I2. Reducing Expressive Responding

  1. Describe one method to reduce expressive responding for the variable you identified in the previous question. Use one of the methods discussed in class (for example, incentives for accuracy, subtle pipeline, list experiments, or balanced incentive design).

    In your answer, explain the design in detail:

    • How the survey question or survey design would change
    • What different groups of respondents would see (if applicable)
    • How the method helps encourage more sincere responses

I would chose the subtle pipeline, this would mean that respondents do not answer each question individually but say with how many of the presented statements they agree. This method needs to randomly split up the sample in a control and treatment group. The control group would be presented with 4 questions, the treatment group would be presented with the same 4 questions plus whether or not they think the economy will perform better in the next 12 months. By not asking a direct response it is easier for respondents to think for themselves, rather than automatically following party aligned feelings.

  1. Now think creatively and propose one additional way to reduce expressive responding in a survey.

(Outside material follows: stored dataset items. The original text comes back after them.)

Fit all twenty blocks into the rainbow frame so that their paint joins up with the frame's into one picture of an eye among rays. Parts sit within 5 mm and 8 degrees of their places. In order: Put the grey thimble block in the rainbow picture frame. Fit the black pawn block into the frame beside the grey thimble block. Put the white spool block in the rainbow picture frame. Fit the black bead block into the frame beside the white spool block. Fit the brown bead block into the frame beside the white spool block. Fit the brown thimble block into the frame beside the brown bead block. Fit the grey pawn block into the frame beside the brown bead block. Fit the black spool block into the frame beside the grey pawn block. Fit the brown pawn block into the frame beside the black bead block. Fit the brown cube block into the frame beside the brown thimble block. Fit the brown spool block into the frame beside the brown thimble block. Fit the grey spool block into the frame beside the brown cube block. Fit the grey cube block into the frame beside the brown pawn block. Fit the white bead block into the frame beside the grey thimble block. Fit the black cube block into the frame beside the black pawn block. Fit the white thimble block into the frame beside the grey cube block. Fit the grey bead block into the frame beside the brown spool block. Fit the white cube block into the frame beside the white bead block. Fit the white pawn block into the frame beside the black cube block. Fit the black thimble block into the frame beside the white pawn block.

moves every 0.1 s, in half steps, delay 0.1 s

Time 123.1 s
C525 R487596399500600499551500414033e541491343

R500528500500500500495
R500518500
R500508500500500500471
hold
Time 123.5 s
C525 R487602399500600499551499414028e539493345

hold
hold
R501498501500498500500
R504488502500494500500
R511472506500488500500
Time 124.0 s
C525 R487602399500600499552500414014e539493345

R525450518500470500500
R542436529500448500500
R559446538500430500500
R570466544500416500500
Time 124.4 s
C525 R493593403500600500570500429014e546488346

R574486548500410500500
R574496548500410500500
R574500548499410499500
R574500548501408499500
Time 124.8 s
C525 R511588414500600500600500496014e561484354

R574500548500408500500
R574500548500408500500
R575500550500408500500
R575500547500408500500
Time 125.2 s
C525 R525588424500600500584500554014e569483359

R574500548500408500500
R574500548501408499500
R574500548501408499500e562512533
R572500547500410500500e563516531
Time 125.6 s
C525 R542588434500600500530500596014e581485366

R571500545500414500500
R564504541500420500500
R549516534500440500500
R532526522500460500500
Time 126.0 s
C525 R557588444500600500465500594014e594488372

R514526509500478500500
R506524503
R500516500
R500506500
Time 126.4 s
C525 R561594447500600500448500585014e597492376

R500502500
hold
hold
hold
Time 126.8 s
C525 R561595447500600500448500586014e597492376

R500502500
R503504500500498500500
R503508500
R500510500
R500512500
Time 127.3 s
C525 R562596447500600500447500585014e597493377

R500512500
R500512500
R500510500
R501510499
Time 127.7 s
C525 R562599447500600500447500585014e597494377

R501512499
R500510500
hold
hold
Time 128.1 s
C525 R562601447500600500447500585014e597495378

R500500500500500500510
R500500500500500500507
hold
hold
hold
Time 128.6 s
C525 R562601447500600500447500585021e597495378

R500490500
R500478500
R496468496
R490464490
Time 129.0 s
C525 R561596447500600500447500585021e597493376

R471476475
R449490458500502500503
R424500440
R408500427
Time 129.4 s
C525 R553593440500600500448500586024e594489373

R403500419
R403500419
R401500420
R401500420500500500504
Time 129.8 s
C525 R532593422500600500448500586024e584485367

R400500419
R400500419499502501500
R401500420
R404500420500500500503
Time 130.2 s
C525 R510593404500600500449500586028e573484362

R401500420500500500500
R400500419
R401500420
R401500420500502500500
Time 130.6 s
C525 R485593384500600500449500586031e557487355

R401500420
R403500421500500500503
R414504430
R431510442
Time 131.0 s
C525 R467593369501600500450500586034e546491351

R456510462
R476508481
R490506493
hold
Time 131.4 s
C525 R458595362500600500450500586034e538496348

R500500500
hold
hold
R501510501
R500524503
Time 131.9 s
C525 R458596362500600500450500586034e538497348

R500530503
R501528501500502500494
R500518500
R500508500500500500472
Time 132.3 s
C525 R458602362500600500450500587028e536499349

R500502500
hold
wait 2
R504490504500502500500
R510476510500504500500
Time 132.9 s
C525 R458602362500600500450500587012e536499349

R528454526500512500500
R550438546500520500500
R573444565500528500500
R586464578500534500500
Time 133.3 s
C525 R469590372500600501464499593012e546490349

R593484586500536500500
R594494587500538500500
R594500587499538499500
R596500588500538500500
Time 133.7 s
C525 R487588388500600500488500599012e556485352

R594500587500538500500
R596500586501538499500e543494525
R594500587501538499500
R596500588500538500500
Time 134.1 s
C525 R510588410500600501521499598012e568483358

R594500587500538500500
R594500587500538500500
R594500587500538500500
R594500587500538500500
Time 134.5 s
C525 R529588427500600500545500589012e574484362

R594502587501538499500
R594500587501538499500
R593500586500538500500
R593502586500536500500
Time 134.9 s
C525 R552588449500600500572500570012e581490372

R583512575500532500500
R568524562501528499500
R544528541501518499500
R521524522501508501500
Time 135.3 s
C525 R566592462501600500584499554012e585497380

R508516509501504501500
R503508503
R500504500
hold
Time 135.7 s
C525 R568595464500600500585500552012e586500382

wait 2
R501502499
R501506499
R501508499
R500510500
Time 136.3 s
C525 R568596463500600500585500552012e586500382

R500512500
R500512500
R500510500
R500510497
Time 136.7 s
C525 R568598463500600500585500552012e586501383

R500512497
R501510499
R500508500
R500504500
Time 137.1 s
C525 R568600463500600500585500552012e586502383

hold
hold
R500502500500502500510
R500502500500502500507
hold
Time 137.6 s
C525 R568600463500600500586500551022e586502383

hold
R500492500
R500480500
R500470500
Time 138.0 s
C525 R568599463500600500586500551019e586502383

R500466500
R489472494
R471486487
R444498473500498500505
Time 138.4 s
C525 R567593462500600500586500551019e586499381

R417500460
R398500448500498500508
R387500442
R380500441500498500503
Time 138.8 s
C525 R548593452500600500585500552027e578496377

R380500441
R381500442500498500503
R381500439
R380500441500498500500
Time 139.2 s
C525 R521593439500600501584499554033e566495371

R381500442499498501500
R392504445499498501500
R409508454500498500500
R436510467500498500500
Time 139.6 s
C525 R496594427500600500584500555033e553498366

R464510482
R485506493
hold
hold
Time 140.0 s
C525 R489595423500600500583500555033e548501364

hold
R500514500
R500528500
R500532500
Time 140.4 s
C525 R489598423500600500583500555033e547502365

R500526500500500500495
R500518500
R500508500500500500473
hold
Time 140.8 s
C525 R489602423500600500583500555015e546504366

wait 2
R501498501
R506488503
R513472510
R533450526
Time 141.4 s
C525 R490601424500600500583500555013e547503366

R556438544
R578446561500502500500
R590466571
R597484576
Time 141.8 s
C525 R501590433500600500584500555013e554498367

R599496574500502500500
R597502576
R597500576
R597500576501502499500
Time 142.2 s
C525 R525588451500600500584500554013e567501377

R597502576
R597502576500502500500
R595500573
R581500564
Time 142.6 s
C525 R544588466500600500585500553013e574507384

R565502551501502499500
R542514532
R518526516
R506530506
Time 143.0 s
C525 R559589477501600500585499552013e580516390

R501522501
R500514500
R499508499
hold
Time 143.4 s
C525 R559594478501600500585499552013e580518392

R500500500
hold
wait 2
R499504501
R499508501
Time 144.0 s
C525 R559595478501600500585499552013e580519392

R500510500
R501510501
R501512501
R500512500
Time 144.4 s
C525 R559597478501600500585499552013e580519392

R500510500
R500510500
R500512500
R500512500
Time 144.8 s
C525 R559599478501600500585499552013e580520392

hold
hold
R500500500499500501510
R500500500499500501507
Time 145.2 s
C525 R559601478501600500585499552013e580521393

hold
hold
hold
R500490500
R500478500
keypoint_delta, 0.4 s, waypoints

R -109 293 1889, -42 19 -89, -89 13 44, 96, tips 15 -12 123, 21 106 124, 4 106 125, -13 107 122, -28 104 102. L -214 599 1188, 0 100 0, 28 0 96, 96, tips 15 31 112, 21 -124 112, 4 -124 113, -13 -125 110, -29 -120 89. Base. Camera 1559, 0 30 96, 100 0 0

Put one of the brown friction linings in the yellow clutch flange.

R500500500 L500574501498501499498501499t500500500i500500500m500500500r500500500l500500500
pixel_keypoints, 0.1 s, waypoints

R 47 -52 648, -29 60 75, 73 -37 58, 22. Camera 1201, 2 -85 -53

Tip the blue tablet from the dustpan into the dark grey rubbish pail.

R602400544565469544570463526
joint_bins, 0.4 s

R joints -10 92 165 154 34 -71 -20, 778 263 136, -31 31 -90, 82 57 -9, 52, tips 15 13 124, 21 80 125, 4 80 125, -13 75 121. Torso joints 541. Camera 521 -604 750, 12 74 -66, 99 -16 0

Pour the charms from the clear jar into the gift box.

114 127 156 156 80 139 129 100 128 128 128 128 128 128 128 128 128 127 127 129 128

This can be a new idea or a modification of an existing approach.

    In your answer, explain:

    • How the survey would be implemented
    • What respondents would be asked to do
    • Why this design might reduce expressive responding. I would tell respondents that positive or negative answers might require a verbal elaboration at the end of the survey. This way people are more prone to think critically of their own answer as they do not want to be embarrassed while elaborating their answer.

  2. For the survey question or variable where expressive responding may occur, explain why identifying expressive responding is important. Why does it matter to distinguish expressive responding from respondents’ true beliefs, attitudes, or behaviors, and what are the potential real-world implications of this distinction? Expressive responding is important to make a correct judgement of peoples thought. Expressive responding can lead to mydata that respondents themselves do not actually support on a deeper level. This distinction proves very interesting in real life, for example: it would be very relevant for a government to know whether people actually believe certain misinformation, or whether the statement/agreement follows from expressive responding.